Она подняла руку кверху и голос ее сделался густым, как звуки органа.
– Бог когда-нибудь за это опустит на ваши головы свои громы. И если вы все утверждаете, что не видели привидения, то, может быть, настанет день, когда сама смерть пред вами восстанет из земли…
На минуту воцарилось молчание, но вслед за этим по комнате со смехом стало проноситься одно и то же слово:
– Чепуха!
– Вы, мама, кажется, тоже страдаете галлюцинациями, – совершенно спокойно сказала Глафира, насмешливо глядя на мать. В это время Зоя тихо говорила своей подруге:
– Тамарочка, ты так пугливо смотришь…
– Что, в самом деле, если…
– Что?
– Подымаются мертвые.
Зоя и Тамара пристально и пугливо стали смотреть в глаза друг другу. В это время Анна Богдановна громко и возмущенно проговорила:
– Не понимаю, почему вы все лжете и отрицаете то, что видели своими глазами?

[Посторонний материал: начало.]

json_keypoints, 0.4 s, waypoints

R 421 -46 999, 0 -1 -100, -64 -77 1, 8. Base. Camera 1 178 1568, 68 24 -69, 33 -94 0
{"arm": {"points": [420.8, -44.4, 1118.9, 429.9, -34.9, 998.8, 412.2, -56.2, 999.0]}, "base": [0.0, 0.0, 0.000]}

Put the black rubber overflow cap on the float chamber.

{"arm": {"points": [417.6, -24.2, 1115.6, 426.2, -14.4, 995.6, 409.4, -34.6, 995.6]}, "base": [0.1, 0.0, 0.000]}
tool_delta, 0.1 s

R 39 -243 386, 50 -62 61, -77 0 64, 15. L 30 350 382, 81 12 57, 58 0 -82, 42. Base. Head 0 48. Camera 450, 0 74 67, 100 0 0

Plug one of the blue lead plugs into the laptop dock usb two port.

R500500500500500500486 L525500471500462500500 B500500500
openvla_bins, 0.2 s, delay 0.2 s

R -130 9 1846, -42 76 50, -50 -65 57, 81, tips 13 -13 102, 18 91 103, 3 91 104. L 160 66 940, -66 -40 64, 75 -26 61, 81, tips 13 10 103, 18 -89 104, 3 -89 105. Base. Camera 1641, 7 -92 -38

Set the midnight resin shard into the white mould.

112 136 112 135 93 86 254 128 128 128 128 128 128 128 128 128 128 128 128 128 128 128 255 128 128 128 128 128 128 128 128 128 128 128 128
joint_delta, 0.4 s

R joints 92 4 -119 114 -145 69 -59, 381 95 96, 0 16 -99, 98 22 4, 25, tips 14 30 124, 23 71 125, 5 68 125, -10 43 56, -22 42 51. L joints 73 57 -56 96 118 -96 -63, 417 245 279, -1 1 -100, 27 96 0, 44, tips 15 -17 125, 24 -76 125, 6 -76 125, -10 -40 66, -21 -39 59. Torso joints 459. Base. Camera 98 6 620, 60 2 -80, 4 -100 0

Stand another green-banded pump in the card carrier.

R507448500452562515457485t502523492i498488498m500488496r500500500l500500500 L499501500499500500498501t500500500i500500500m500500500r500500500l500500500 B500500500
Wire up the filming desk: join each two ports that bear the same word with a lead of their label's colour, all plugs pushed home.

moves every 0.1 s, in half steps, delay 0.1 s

Илья Петрович снова поднялся. Насмешливо посмотрев попеременно на всех присутствующих, он сложил руки на груди и, снисходительно улыбнувшись, авторитетно проговорил:
– Видеть это возможно разве в больном воображении. Во всей истории человечества насчитывается всего несколько чудес и между ними самое поразительное – Воскресение Христа. Его и признают поэтому Богом и нам приходится верить, ничего не поделаешь. Теперь, в двадцатом веке, человечество впало снова в младенчество, и с того света появляются уже не боги и ангелы, как раньше, а из могил выскакивают разные хулиганы и оборванцы. Скажите на милость, разве это не бред? Утверждать возможность таких явлений значит низвергать нас до уровня дикарей или деревенских старух, по понятиям которых ведьмы путешествуют на метле. Как вам угодно, но если бы даже силой каких– нибудь неизвестных науке законов стали бы происходить мнимо сверхъестественные явления, я все-таки сказал бы: именем здравого рассудка повелеваю вам, мертвые, убраться обратно в могилы и не мешать нам работать и наслаждаться.
Он окончил и вид его был заносчив и самодоволен.
– Браво! – крикнула Зоя и за нею Тамара.
– Совершенно резонно, мой друг, совершенно, – сказала Глафира, одобрительно глядя на мужа.
– Тамарочка, ты думаешь о чем-то.
Тамара шепотом отвечала:
– Да здравствует сатана! Вот резюме его речи. Наслаждения и миллионы только и можно находить под крыльями дьявола. Зоя, послушаем его: будем изгонять все, что не отзывается кухней ведьмы.
Глаза Тамары горели и, вглядываясь в них, Зое казалось, что они притягивают ее.
– Согласна, – прошептала она.
– Как мой бедненький муж изменился и до чего он дошел, – с опечаленным видом снова заговорила Анна Богдановна. – Я сама не узнала бы его. Он иногда трогает меня до слез. И этот человек с дико смотрящими глазами, с всклокоченной бородой – ведь он и чесаться теперь не желает – все тот же мой муж, Серафим. Как удивительно это! Ах, знаю – нисколько он не помешан, но в прошлом его были грехи и вот они поднялись из могилы…
Все на нее смотрели с насмешливым сожалением, а Глафира с досадой проговорила:
– Мама, надоели вы. Разве это возможно, чтобы здоровый человек уверял, что из могил подымаются мертвые?
Зоя крикнула:
– К тому же, мама, вы сами подписались под общим желанием назначить над ним опеку.
Анна Богдановна растерянно посмотрела на дочерей и, охватывая голову руками, воскликнула:
– Ах, я бессильна с вами! Вы как ласковые кошечки, когда хотите чего-нибудь добиться, а потом вас и не узнаешь.
За окнами послышался шум и крики людей. Илья Петрович, взглянув в окно, объявил, что рабочие, вышедши из фабрики, большой толпой направились к дому, и едва он проговорил это, как дверь с шумом раскрылась и в залу вошли несколько человек из фабрики. Впереди стоял высокий, рыжий рабочий и, видимо, чувствуя себя неловко, мял в руках шапку.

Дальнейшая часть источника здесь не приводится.